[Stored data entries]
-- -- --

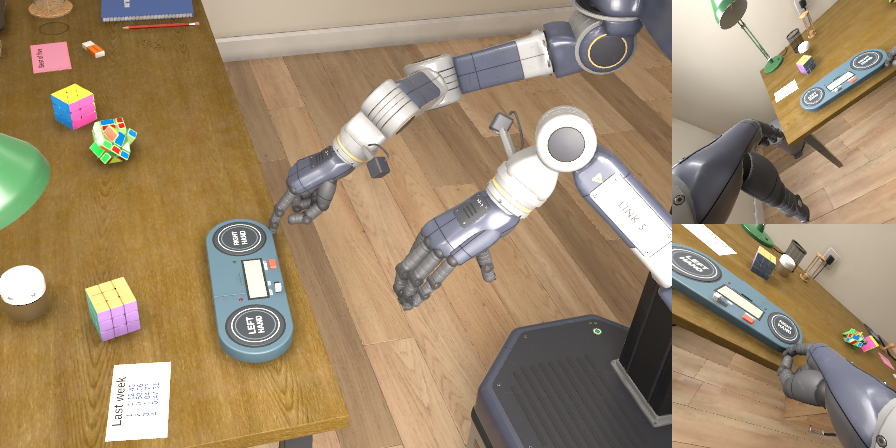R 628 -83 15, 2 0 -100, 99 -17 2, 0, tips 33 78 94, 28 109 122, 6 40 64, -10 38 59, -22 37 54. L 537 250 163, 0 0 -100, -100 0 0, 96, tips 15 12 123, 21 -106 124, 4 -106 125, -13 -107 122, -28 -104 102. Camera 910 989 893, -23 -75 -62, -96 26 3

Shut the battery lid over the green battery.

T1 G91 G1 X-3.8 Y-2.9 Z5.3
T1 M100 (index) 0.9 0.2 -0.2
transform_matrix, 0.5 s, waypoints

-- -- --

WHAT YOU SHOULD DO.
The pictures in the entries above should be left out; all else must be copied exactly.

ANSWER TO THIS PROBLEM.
R 628 -83 15, 2 0 -100, 99 -17 2, 0, tips 33 78 94, 28 109 122, 6 40 64, -10 38 59, -22 37 54. L 537 250 163, 0 0 -100, -100 0 0, 96, tips 15 12 123, 21 -106 124, 4 -106 125, -13 -107 122, -28 -104 102. Camera 910 989 893, -23 -75 -62, -96 26 3

Shut the battery lid over the green battery.

T1 G91 G1 X-3.8 Y-2.9 Z5.3
T1 M100 (index) 0.9 0.2 -0.2
transform_matrix, 0.5 s, waypoints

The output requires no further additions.